Re: Hard limit on WAL space used (because PANIC sucks) - Mailing list pgsql-hackers

From Andres Freund
Subject Re: Hard limit on WAL space used (because PANIC sucks)
Date
Msg-id 20140122003449.GE32729@awork2.anarazel.de
Whole thread Raw
In response to Re: Hard limit on WAL space used (because PANIC sucks)  (Tom Lane <tgl@sss.pgh.pa.us>)
Responses Re: Hard limit on WAL space used (because PANIC sucks)
List pgsql-hackers
On 2014-01-21 19:23:57 -0500, Tom Lane wrote:
> Andres Freund <andres@2ndquadrant.com> writes:
> > On 2014-01-21 18:59:13 -0500, Tom Lane wrote:
> >> Another thing to think about is whether we couldn't put a hard limit on
> >> WAL record size somehow.  Multi-megabyte WAL records are an abuse of the
> >> design anyway, when you get right down to it.  So for example maybe we
> >> could split up commit records, with most of the bulky information dumped
> >> into separate records that appear before the "real commit".  This would
> >> complicate replay --- in particular, if we abort the transaction after
> >> writing a few such records, how does the replayer realize that it can
> >> forget about those records?  But that sounds probably surmountable.
> 
> > I think removing the list of subtransactions from commit records would
> > essentially require not truncating pg_subtrans after a restart
> > anymore.
> 
> I'm not suggesting that we stop providing that information!  I'm just
> saying that we perhaps don't need to store it all in one WAL record,
> if instead we put the onus on WAL replay to be able to reconstruct what
> it needs from a series of WAL records.

That'd likely require something similar to the incomplete actions used
in btrees (and until recently in more places).
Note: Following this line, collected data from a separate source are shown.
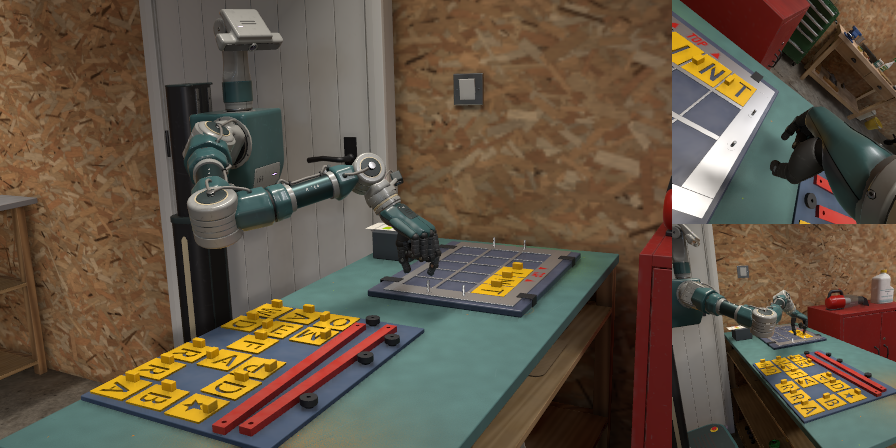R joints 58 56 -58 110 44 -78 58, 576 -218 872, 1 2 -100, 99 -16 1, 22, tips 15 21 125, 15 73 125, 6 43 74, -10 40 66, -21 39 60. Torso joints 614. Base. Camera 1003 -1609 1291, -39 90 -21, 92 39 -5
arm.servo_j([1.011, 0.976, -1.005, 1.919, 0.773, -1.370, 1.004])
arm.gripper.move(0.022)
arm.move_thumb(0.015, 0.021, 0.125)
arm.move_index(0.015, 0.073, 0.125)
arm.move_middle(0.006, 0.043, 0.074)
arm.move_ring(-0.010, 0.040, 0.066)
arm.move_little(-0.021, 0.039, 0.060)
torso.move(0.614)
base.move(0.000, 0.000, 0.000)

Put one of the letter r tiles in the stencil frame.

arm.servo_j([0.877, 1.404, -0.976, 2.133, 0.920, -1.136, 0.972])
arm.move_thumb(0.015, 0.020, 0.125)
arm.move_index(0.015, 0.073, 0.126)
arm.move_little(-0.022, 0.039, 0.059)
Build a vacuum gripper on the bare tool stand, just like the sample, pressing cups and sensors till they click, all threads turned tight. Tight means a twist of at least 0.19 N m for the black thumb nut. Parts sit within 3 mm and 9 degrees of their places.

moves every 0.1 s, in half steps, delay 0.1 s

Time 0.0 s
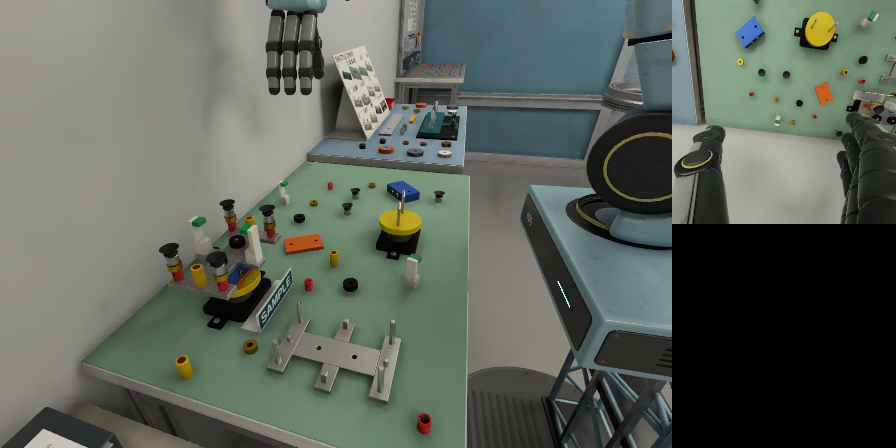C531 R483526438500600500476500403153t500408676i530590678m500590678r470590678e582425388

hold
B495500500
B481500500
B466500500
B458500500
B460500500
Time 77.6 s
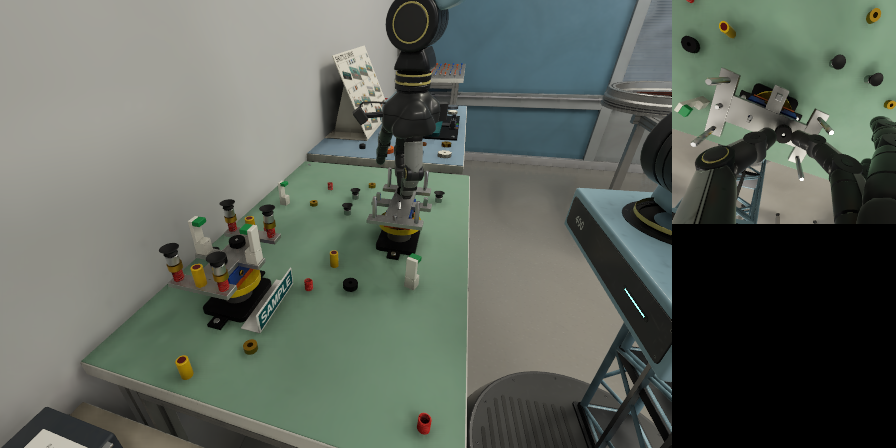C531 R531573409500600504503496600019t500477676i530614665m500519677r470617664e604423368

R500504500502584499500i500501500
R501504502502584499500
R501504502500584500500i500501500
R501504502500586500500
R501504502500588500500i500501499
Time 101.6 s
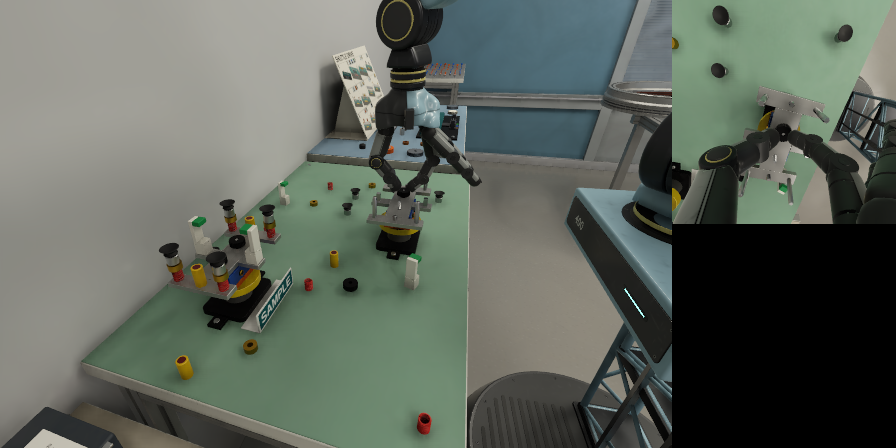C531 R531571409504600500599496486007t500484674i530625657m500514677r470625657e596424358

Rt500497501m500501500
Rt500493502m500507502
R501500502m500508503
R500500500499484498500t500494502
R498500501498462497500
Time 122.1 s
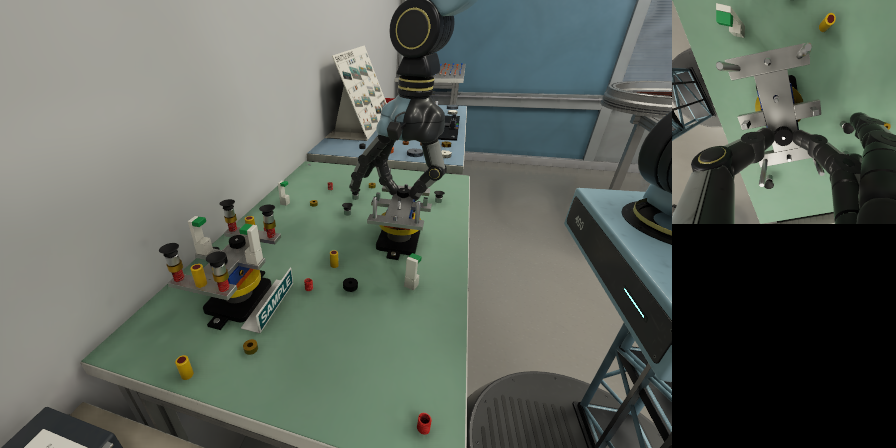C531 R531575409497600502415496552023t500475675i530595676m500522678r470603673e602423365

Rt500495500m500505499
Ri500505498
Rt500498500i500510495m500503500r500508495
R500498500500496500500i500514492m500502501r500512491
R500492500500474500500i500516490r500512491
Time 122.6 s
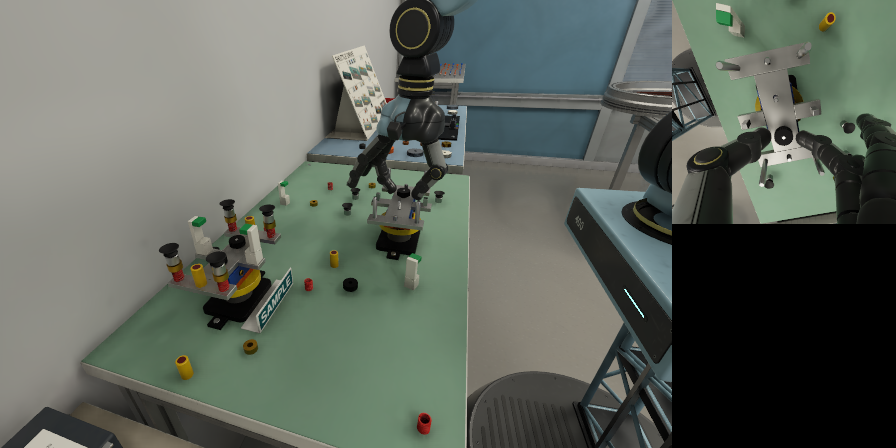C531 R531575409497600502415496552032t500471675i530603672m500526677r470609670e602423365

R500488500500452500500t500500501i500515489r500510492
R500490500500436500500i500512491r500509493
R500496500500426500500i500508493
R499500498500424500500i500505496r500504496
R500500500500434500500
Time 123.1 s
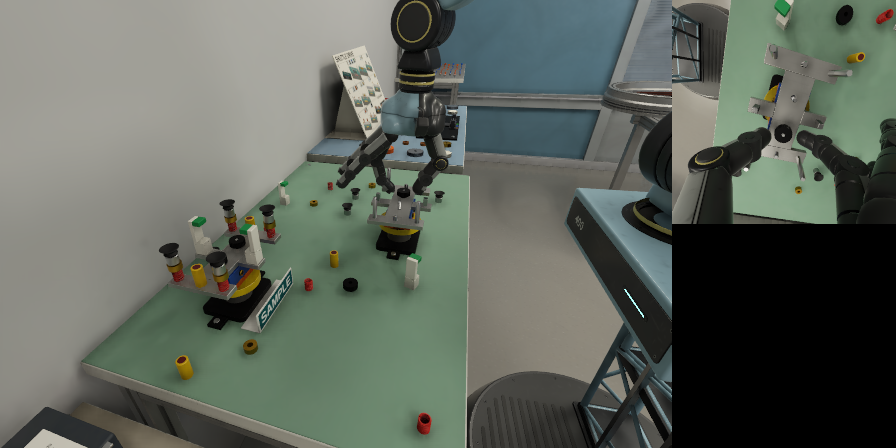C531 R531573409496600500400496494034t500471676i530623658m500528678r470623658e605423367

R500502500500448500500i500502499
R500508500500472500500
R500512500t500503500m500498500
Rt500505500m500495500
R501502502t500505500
I think that is/was a
disaster I really don't want to extend.

> > We could relatively easily split of logging the dropped files from
> > commit records and log them in groups afterwards, we already have
> > several races allowing to leak files.
> 
> I was thinking the other way around: emit the subsidiary records before the
> atomic commit or abort record, indeed before we've actually committed.
> Part of the point is to reduce the risk that lack of WAL space would
> prevent us from fully committing.
> Replay would then involve either accumulating the subsidiary records in
> memory, or being willing to go back and re-read them when the real commit
> or abort record is seen.

Well, the reason I suggested doing it the other way round is that we
wouldn't need to reassemble anything (outside of cache invalidations
which I don't know how to handle that way) which I think is a
significant increase in robustness and decrease in complexity.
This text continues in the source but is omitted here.